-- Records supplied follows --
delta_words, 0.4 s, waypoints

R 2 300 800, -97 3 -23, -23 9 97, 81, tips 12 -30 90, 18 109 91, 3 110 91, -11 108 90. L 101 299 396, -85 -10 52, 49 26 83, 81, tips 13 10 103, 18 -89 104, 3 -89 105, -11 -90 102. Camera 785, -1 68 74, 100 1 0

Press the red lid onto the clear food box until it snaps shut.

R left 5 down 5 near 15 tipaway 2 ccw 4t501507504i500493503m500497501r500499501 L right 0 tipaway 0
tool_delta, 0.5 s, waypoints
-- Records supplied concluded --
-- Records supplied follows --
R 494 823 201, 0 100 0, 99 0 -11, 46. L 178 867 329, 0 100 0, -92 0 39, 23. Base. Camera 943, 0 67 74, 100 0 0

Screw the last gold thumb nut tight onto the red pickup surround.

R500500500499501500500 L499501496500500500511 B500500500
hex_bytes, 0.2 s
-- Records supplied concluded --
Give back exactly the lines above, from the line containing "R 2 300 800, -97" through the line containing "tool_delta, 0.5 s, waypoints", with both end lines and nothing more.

R 2 300 800, -97 3 -23, -23 9 97, 81, tips 12 -30 90, 18 109 91, 3 110 91, -11 108 90. L 101 299 396, -85 -10 52, 49 26 83, 81, tips 13 10 103, 18 -89 104, 3 -89 105, -11 -90 102. Camera 785, -1 68 74, 100 1 0

Press the red lid onto the clear food box until it snaps shut.

R left 5 down 5 near 15 tipaway 2 ccw 4t501507504i500493503m500497501r500499501 L right 0 tipaway 0
tool_delta, 0.5 s, waypoints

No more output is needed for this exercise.